Everything I Love Is Here: Reflection on Alyeska (Alaska)

by Janis Bell

My husband, Richard, and I traveled to Alaska in August. Our first day there, we visited the Anchorage Museum, which is filled with Indigenous artists’ paintings. I found myself drawn to a brown bear painting and kept returning to look at it.

At first, I missed seeing what the artist, Alvin Amason (Sugpiaq-American), had written on the bottom. “Everything I love is here.” “Here” is Kodiak Island, where the artist grew up and his family has lived for generations. He paints not only from his own experiences but also from stories told by his grandparents. His grandfather was
one of the first Alaskan native master bear guides. Sugpiaq means “real person,” the way the people in Alyeska described themselves prior to Western contact.

Throughout our trip, I kept repeating to myself the phrase “everything I love is here.” For me, when I say, “everything I love is here,” I mean York County. I must admit, I haven’t always felt this way. Yes, Alaska is unique, but so are York and southcentral PA. Yet it’s not about comparing or being better than another place.
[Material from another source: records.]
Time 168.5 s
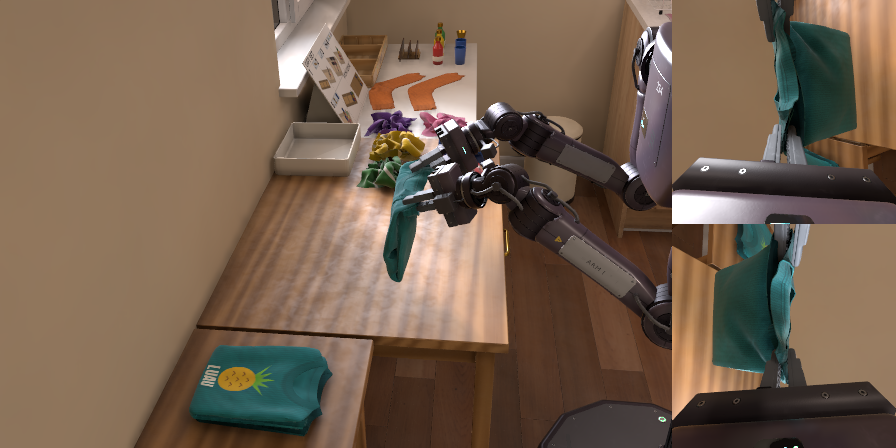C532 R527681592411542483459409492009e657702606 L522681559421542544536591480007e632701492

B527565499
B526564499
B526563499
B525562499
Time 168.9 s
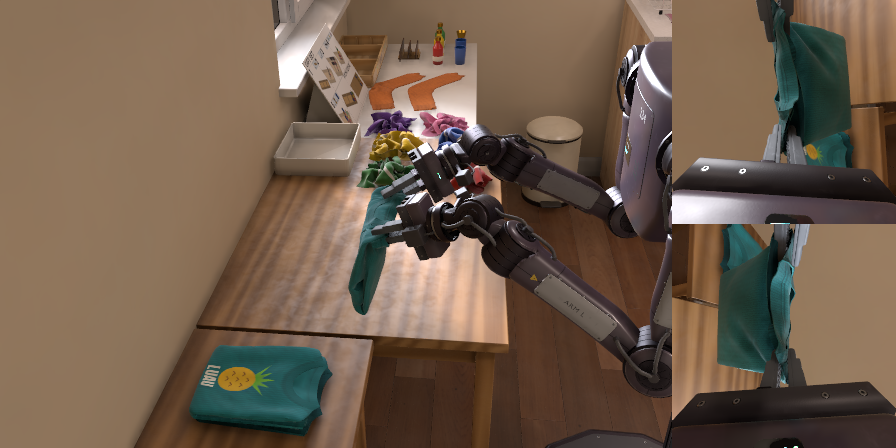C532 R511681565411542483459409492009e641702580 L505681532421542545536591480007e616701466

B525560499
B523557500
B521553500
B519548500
As a follow-up to our trip, we took an OLLI (Osher Lifelong Learning Institute) class at Penn State York entitled “Adventures in Alaska.” When the presenter shared his pictures of Kodiak Island, he had my full attention. I wanted to see what artist Alvin Amason loved so much. But I couldn’t see it. That’s when I realized the love for a place is in the eye of the beholder. To say “everything I love is here” is another way to say this is home.
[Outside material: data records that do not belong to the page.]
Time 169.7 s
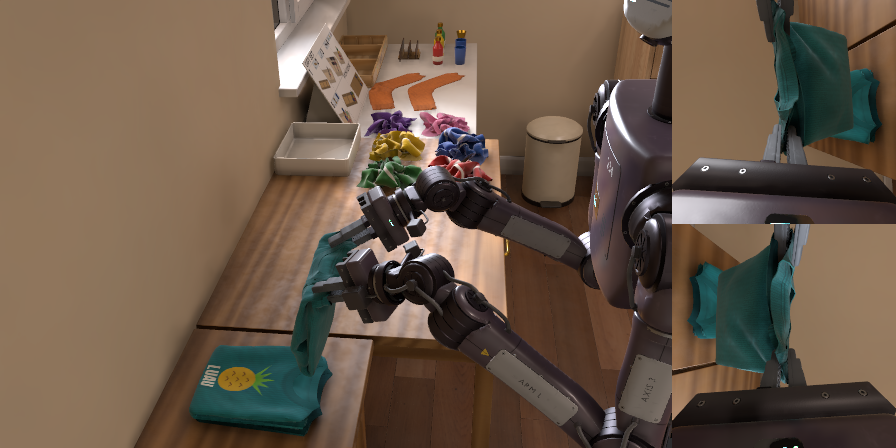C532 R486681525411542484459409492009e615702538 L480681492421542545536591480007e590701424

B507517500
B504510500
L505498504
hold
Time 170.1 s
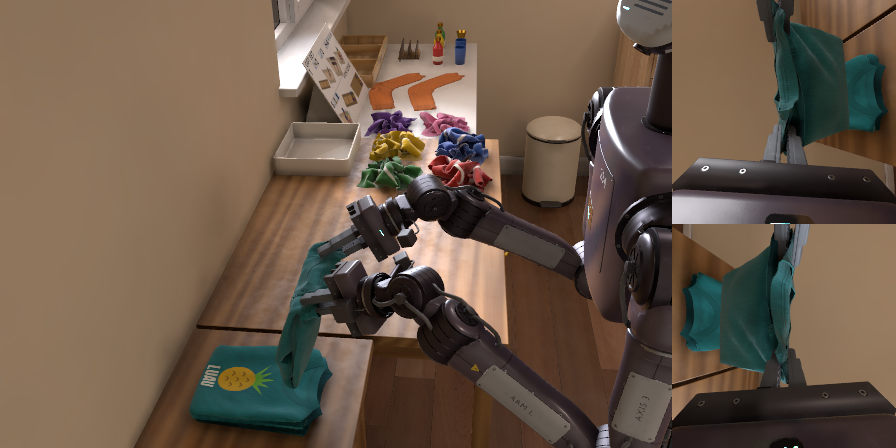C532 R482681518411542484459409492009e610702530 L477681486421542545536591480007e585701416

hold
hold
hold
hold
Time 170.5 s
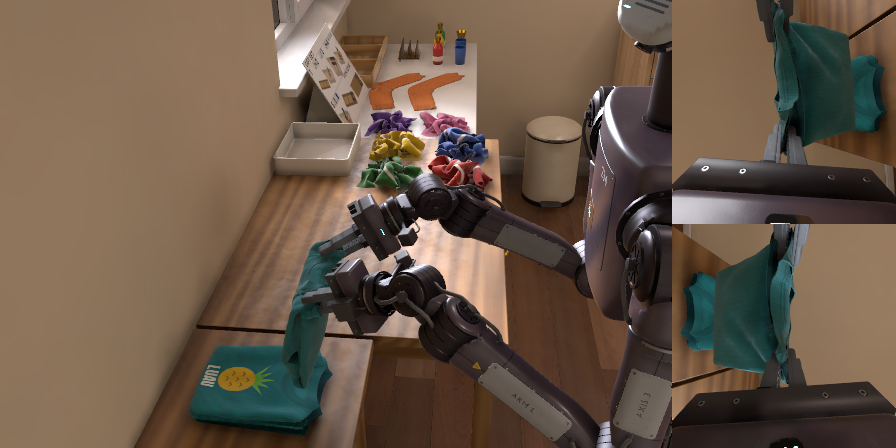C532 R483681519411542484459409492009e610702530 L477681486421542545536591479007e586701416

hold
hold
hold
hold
Before going on our trip, we happened to see a friend who has been to Alaska several times. He told us, “Alaska has eagles the way we have robins.” So, I was disappointed when I only saw them at a far distance sitting in trees. “Are those eagles?” I kept asking my husband.

Janis created her own version of the sign that resonated with her in Alaska. She painted the eagle and replicated the message, adding “York, PA.”
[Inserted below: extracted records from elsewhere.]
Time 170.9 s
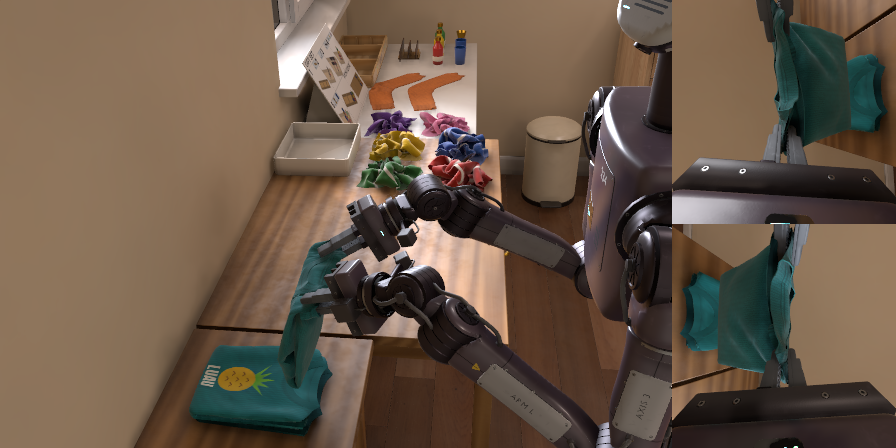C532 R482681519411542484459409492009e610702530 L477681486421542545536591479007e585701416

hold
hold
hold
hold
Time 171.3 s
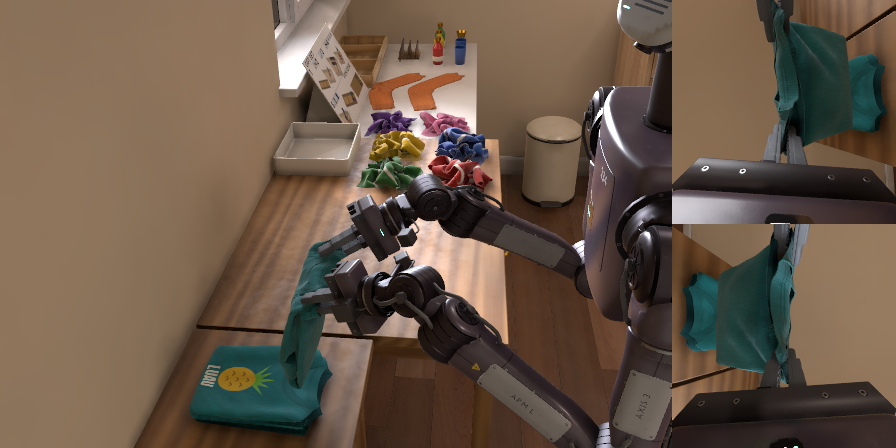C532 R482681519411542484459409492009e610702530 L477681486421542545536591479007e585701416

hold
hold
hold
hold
Of course, I didn’t have to travel to Alaska to see an eagle up close. In the spring when we were driving just outside of our neighborhood in York, an eagle swooped down in front of our car. We both gasped as we said, “Was that a bald eagle?” We were at once stunned and exhilarated to see an eagle in the wild within walking distance of our house in York.

Of course, everything I love is here. I just need to have eyes to see it.